• Ferienregion Fichtelgebirge • Medien-Informationen

    Fränkischer Gebirgsweg erneut als Qualitätsweg zertifiziert

    Weitblick und WanderglĂĽck im Fichtelgebirge

    Fichtelberg/MĂĽnchen, 27. Februar 2020

    Mit einem Wanderwegenetz von 3.400 Kilometern lässt das Fichtelgebirge die Herzen von Wanderern, Gipfelstürmern und Naturliebhabern höherschlagen. Der deutsche Wanderverband verlieh dem „Fränkischen Gebirgsweg“ im Februar 2020 zum fünften Mal in Folge das Prädikat „Qualitätswanderweg“. Bei seinem Wanderangebot setzt die Mittelgebirgsregion auf Qualität und Naturerlebnis.

    Vielfältige Wanderregion

    Romantische Täler reihen sich an Burgruinen und Hochmoore. Idyllische Waldseen prägen das Landschaftsbild genauso wie charakteristische Felsformationen und naturbelassene Wälder. Das Fichtelgebirge verspricht als Wanderregion einzigartige Naturerlebnisse und vielfältige Routen von leicht bis anspruchsvoll. 3.400 Kilometer umfasst das Wanderwegenetz der Aktivregion. Themenwanderwege, Rundtouren und Panoramawege bieten jedem Urlauber und Fitnesslevel die passende Etappe je nach Jahreszeit, ob ein- oder mehrtägig, mit Schneeschuhen oder in Wanderstiefeln.

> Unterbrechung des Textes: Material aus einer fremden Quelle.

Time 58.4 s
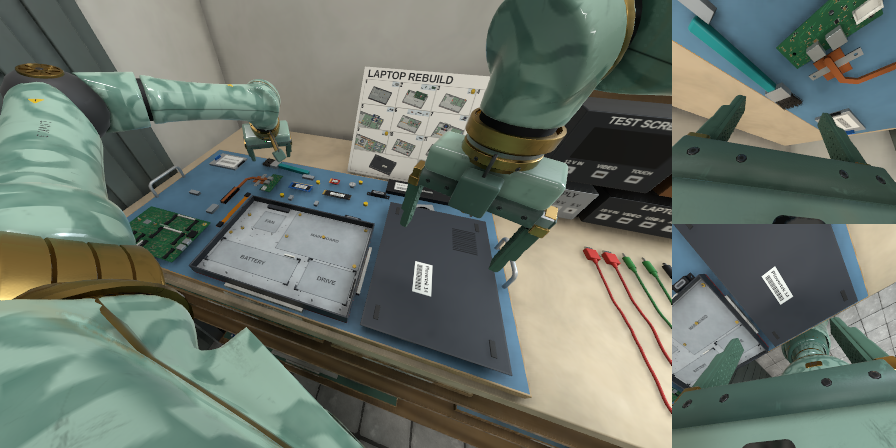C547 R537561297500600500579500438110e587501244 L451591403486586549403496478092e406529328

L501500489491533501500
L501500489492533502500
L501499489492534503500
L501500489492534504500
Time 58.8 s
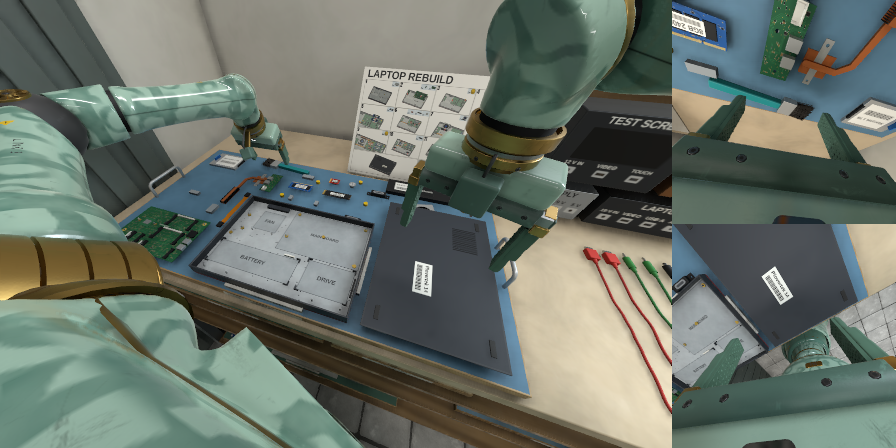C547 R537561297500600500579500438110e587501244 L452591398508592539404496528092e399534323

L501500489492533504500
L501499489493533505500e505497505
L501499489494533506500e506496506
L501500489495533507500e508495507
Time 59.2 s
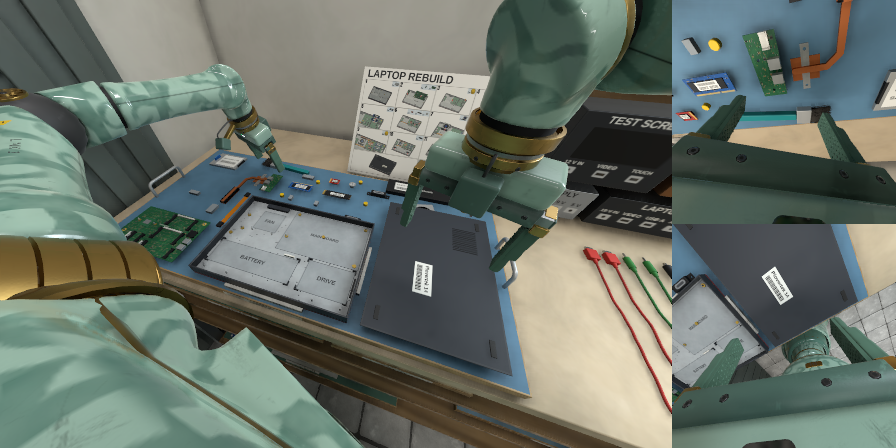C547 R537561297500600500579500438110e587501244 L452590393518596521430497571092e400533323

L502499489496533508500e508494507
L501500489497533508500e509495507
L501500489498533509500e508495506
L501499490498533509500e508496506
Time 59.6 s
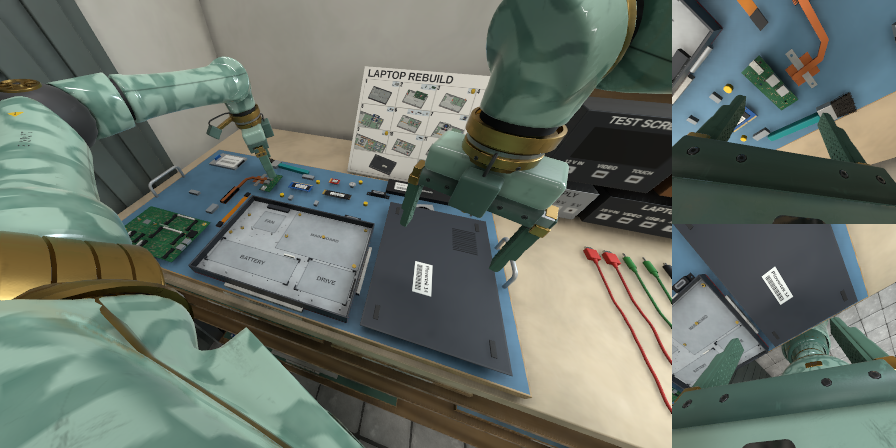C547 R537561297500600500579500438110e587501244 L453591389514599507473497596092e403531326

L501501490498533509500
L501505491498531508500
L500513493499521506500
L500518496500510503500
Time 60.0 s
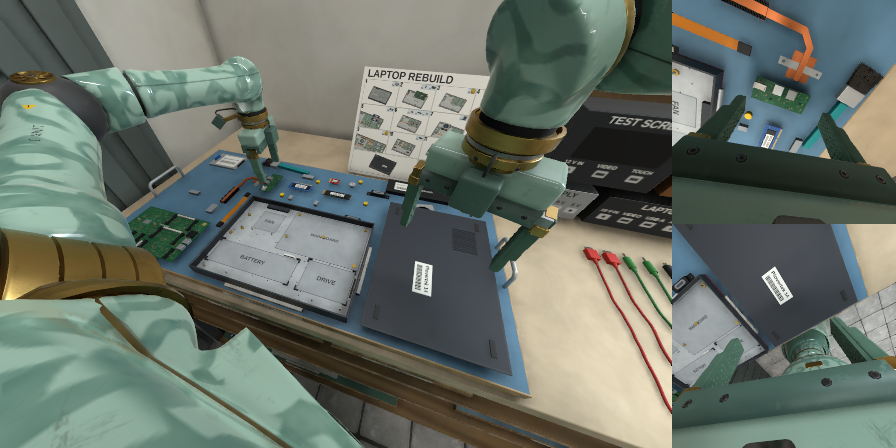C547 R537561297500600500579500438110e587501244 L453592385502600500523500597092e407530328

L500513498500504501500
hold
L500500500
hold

    Fernwanderweg „Fränkischer Gebirgsweg“

    Die 420 Kilometer lange Route „Fränkischer Gebirgsweg“ konnte sich zum fünften Mal in Folge als „Qualitätswanderweg“ behaupten. Der Deutsche Wanderverband überprüft in einem Rhythmus von drei Jahren den Zustand der Qualitätswege und verlängert bei Erfüllung aller Kriterien die Zertifizierung. Bewertet werden beispielweise das Wegeformat, das Wegeleitsystem, Naturattraktionen und Sehenswürdigkeiten am Weg, Möglichkeiten zum Rasten sowie der Anschluss an den Öffentlichen Personennahverkehr. Der „Fränkische Gebirgsweg“ liegt größtenteils im Fichtelgebirge, mit weiteren Abschnitten im Frankenwald, in der Hersbrucker sowie der Fränkischen Schweiz und wird von den jeweiligen Wandervereinen gepflegt.

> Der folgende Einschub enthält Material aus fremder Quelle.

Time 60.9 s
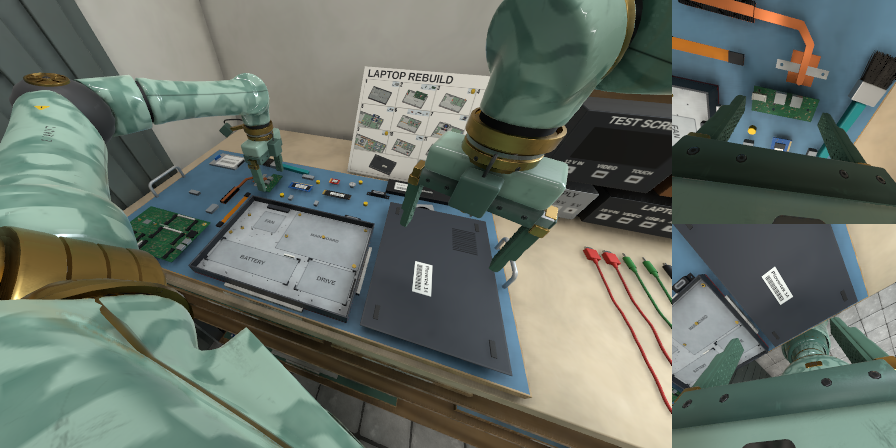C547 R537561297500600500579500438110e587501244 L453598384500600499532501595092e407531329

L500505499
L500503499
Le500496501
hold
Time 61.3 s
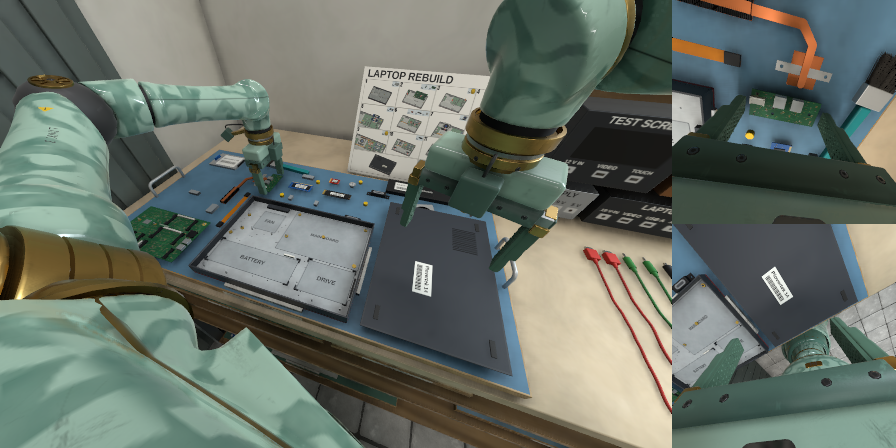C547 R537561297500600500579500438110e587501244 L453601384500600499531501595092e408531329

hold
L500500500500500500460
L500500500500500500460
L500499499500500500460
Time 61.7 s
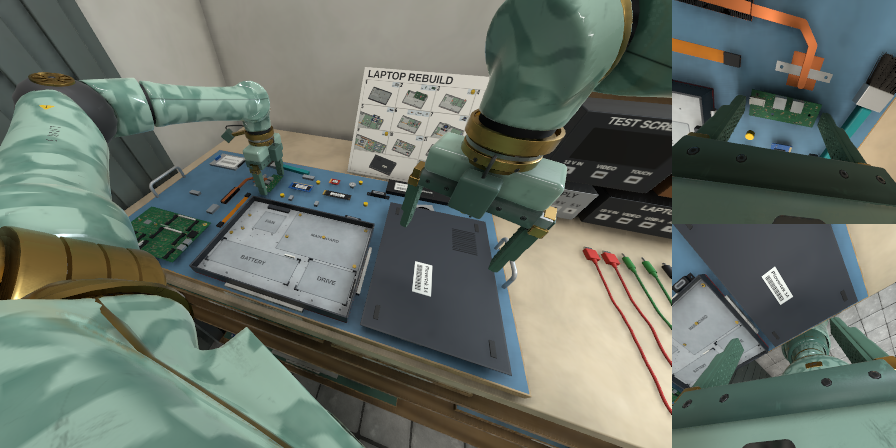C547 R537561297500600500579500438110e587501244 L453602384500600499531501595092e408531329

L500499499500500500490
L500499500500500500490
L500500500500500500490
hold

    Qualitätswegeregion Fichtelgebirge

    Der „Fränkische Gebirgsweg“ ist nur einer von aktuell von fünf Strecken, die den Titel „Qualitätsweg“ tragen. Rund um den über 1.000 Meter hohen Ochsenkopf erstreckt sich die Ochsenkopfrunde – der erste vom Deutschen Wanderverband zum Qualitätsweg zertifizierte Winterwanderweg Deutschlands. Auch die „Bischofsgrüner Panoramarunde“, der „Goldsteig“ sowie der Wanderweg „Fränkisches Steinreich“ reihen sich ein und zeigen die Bemühungen und Anstrengungen der Aktivregion ein ausgedehntes und qualitativ hochwertiges Wanderwegenetz zu schaffen und zu erhalten. Ein weiterer Weg ist in Planung und soll bis Mai unter dem Namen „Main Ochsenkopf Steig“ für Wanderer zugänglich sein. Die Route strebt im Frühjahr dieses Jahres die Klassifizierung als „Qualitätswanderweg“ an.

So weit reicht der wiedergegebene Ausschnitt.